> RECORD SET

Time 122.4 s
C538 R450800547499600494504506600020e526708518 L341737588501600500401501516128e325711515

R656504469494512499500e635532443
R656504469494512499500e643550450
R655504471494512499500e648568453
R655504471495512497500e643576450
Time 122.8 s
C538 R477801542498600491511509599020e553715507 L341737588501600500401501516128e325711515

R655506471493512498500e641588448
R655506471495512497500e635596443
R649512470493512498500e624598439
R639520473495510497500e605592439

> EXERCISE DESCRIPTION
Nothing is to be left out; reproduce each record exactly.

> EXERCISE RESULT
Time 122.4 s
C538 R450800547499600494504506600020e526708518 L341737588501600500401501516128e325711515

R656504469494512499500e635532443
R656504469494512499500e643550450
R655504471494512499500e648568453
R655504471495512497500e643576450
Time 122.8 s
C538 R477801542498600491511509599020e553715507 L341737588501600500401501516128e325711515

R655506471493512498500e641588448
R655506471495512497500e635596443
R649512470493512498500e624598439
R639520473495510497500e605592439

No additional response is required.